So things have been a little quite around the synagogue in Shiloh. Some historical figures suggest that Samuel is about 11 years old at this time. Samuel lies down and someone calls him. But there is no caller ID, so Samuel assumes that it is Eli, the curator of the synagogue, who is calling him. So Samuel gets up, runs to Eli, and says, “Here I am.”

Then Eli says, Why are you waking me up? I didn’t call you. Go back to bed!

Samuel goes back to bed, and he hears someone calling again. There must not be anyone else in the synagogue because again Samuel assumes it is Eli. So again Samuel goes to Eli and says, “Here I am!” And again, Eli says, Go back to bed.

            A third time someone calls out for Samuel. Whoever is calling is even more persistent than Quicken Loans, who eventually got the idea that I didn’t want to talk. Samuel again goes to Eli, and all at once, Eli realizes what is going on. They haven’t heard this voice for a while in this synagogue, but after the first few attempts, Eli recognizes the caller. Verses 8b-9a say: “Then Eli realized that the Lord was calling the boy. So Eli told Samuel, “Go and lie down, and if he calls you, say, ‘Speak, Lord, for your servant is listening.’””

And when God called the fourth time, Samuel was ready. “Speak Lord,” he said. “For your servant is listening.”

Why was it that Samuel did not recognize the voice of God, and Eli eventually did? Look at verse 7: “Now Samuel did not yet know the Lord: The word of the Lord had not yet been revealed to him.”

I hear people use the phrase “know the Lord” differently today. This verse isn’t saying that Samuel didn’t believe in God or follow him, but that he hadn’t had a personal experience with God. Again, we are talking about a boy of about 11-years-old, and verse one said that God had been quiet for a while. But the old man Eli, he could go back in his memory banks and recall.
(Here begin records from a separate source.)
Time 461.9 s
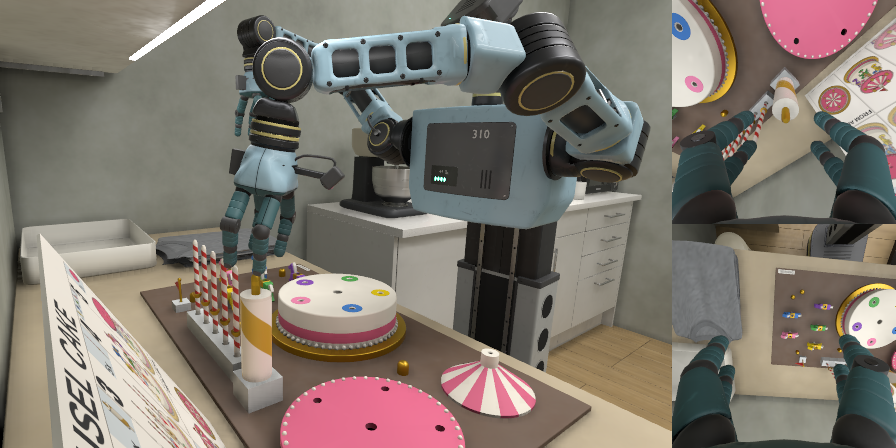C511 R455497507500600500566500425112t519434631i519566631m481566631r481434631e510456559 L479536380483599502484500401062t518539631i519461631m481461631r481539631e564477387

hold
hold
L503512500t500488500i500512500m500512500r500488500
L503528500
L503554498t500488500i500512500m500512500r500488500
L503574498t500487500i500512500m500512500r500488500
Maybe God had spoken to him in the same way many years ago. Or maybe he had a different, yet consistent experience. Either way, after the third try, Eli recognized it was God speaking to his young apprentice, and Eli was the one who gave Samuel guidance on how to proceed.

Like all times and places, we in the modern, western world value certain personal attributes. We value the self-made man or woman who pulls themselves up by their bootstraps. We value youth. We value beauty. We value celebrities who are famous simply for being famous. And all at once we have this new term, a new class of people who are looked up to known as “YouTube Celebrities.” I don’t get it, you just video your day, upload it, and people watch this? My children have been talking about JoJo Siwa recently; I seriously feel old and out of the loop. I had no idea who JoJo Siwa was. But thanks to the public school system, my kids do, and now I do. As of Friday, January 12, 2018, JoJo Siwa has over 324,000 followers on Twitter, 428,000 likes on Facebook, and 6.5 million followers of Instagram. And in my opinion, after watching portions of two videos, she isn’t that talented, either. Her songs are all voice-overed.

What is she? She’s young. She’s cute. She blonde. Evidently 6.5 million people value these things.

Some cultures have totally different values. Rather than the young and the beautiful, they value the elderly, the experienced, the wrinkled, the gray-haired people. Because with every wrinkle and every gray hair comes wisdom.

I think we in the church would do well to slow down and listen to the voices of experience. I’m not suggesting that older people have all of the answers, but I also think that there is wisdom in the words of Ecclesiastes 1:9b, “There is nothing new under the sun.”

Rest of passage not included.